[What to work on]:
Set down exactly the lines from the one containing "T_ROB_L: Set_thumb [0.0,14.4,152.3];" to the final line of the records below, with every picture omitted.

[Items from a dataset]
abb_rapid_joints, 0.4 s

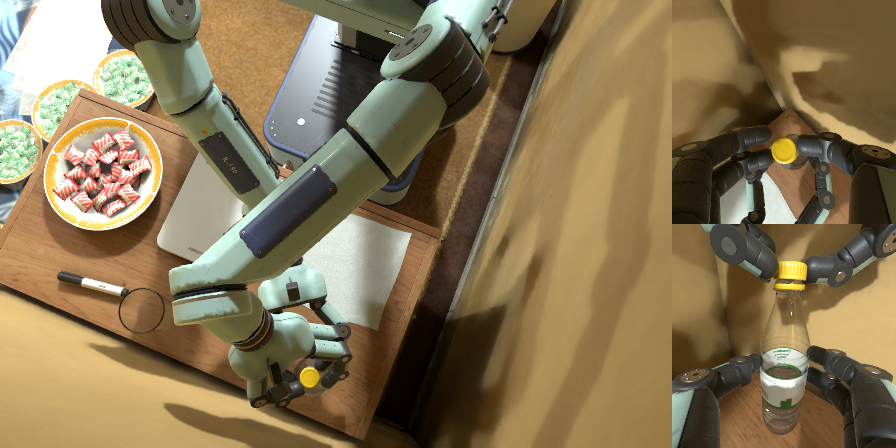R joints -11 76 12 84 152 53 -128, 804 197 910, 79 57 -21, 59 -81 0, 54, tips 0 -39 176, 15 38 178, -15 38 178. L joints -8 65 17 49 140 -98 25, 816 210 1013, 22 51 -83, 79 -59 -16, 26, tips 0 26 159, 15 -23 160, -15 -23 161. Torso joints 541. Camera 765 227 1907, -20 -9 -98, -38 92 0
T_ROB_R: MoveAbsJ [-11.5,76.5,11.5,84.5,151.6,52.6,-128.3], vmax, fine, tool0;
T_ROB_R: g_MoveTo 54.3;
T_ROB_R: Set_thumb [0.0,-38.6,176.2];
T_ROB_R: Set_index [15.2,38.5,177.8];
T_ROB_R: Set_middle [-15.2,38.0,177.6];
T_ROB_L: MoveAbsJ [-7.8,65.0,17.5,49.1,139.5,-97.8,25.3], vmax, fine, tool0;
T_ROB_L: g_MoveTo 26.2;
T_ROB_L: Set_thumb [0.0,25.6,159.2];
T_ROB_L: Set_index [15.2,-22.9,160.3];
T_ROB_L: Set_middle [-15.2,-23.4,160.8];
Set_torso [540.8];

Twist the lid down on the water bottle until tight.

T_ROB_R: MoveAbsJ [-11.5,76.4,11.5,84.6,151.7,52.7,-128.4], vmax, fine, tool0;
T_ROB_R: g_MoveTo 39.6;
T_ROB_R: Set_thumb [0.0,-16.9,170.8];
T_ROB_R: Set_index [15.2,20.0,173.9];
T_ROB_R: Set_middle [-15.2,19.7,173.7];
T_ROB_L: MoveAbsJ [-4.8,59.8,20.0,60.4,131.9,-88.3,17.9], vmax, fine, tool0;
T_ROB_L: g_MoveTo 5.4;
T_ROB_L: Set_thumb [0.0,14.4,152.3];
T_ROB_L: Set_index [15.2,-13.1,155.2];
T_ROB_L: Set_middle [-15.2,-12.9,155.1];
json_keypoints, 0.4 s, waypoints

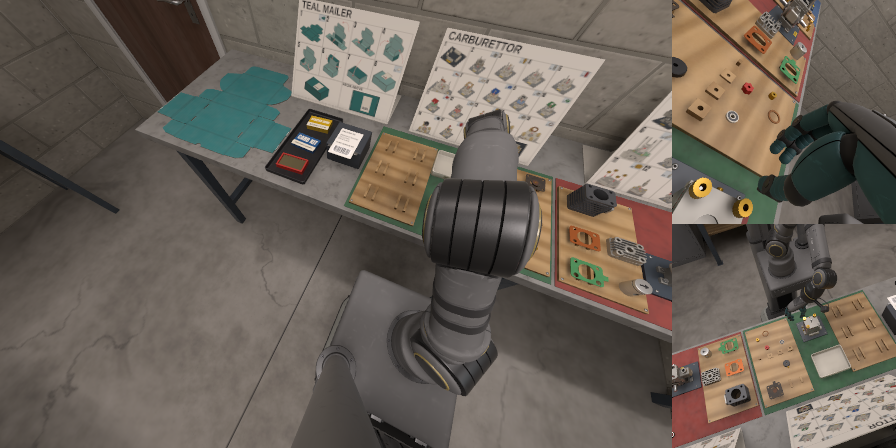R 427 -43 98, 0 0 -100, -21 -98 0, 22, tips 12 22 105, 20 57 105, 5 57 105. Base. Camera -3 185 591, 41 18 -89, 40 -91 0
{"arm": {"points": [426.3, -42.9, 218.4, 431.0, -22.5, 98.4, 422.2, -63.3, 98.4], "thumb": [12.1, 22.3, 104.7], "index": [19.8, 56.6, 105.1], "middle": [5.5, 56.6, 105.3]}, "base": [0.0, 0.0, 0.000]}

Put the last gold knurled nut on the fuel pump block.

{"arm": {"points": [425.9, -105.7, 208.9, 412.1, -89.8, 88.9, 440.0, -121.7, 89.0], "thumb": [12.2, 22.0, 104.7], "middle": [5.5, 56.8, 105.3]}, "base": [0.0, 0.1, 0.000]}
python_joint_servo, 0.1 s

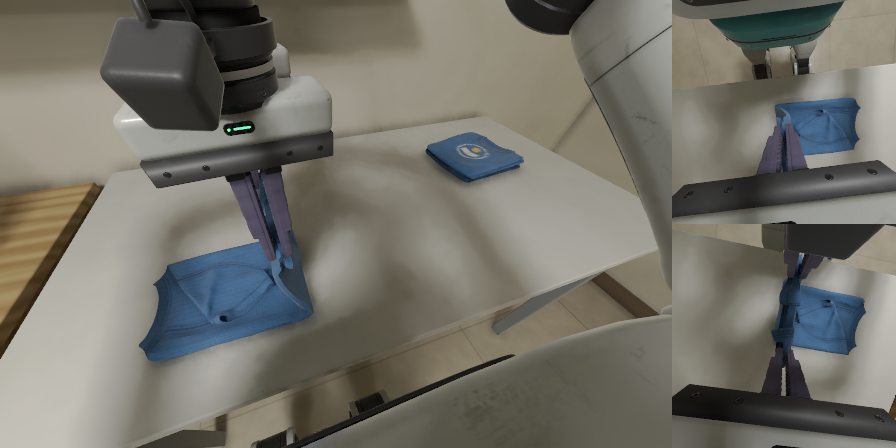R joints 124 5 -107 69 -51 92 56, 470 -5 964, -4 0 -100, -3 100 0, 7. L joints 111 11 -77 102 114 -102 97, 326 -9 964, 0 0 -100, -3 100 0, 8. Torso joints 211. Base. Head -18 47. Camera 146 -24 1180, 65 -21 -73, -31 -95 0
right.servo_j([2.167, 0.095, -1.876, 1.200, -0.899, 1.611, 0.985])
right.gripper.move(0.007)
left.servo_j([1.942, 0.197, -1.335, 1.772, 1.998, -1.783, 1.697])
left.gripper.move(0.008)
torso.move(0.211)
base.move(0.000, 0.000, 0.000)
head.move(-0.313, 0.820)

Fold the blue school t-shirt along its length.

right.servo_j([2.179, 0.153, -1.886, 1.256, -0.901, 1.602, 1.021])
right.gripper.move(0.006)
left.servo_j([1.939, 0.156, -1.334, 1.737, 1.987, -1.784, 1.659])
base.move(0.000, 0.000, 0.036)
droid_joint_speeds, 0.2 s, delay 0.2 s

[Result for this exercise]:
T_ROB_L: Set_thumb [0.0,14.4,152.3];
T_ROB_L: Set_index [15.2,-13.1,155.2];
T_ROB_L: Set_middle [-15.2,-12.9,155.1];
json_keypoints, 0.4 s, waypoints

R 427 -43 98, 0 0 -100, -21 -98 0, 22, tips 12 22 105, 20 57 105, 5 57 105. Base. Camera -3 185 591, 41 18 -89, 40 -91 0
{"arm": {"points": [426.3, -42.9, 218.4, 431.0, -22.5, 98.4, 422.2, -63.3, 98.4], "thumb": [12.1, 22.3, 104.7], "index": [19.8, 56.6, 105.1], "middle": [5.5, 56.6, 105.3]}, "base": [0.0, 0.0, 0.000]}

Put the last gold knurled nut on the fuel pump block.

{"arm": {"points": [425.9, -105.7, 208.9, 412.1, -89.8, 88.9, 440.0, -121.7, 89.0], "thumb": [12.2, 22.0, 104.7], "middle": [5.5, 56.8, 105.3]}, "base": [0.0, 0.1, 0.000]}
python_joint_servo, 0.1 s

R joints 124 5 -107 69 -51 92 56, 470 -5 964, -4 0 -100, -3 100 0, 7. L joints 111 11 -77 102 114 -102 97, 326 -9 964, 0 0 -100, -3 100 0, 8. Torso joints 211. Base. Head -18 47. Camera 146 -24 1180, 65 -21 -73, -31 -95 0
right.servo_j([2.167, 0.095, -1.876, 1.200, -0.899, 1.611, 0.985])
right.gripper.move(0.007)
left.servo_j([1.942, 0.197, -1.335, 1.772, 1.998, -1.783, 1.697])
left.gripper.move(0.008)
torso.move(0.211)
base.move(0.000, 0.000, 0.000)
head.move(-0.313, 0.820)

Fold the blue school t-shirt along its length.

right.servo_j([2.179, 0.153, -1.886, 1.256, -0.901, 1.602, 1.021])
right.gripper.move(0.006)
left.servo_j([1.939, 0.156, -1.334, 1.737, 1.987, -1.784, 1.659])
base.move(0.000, 0.000, 0.036)
droid_joint_speeds, 0.2 s, delay 0.2 s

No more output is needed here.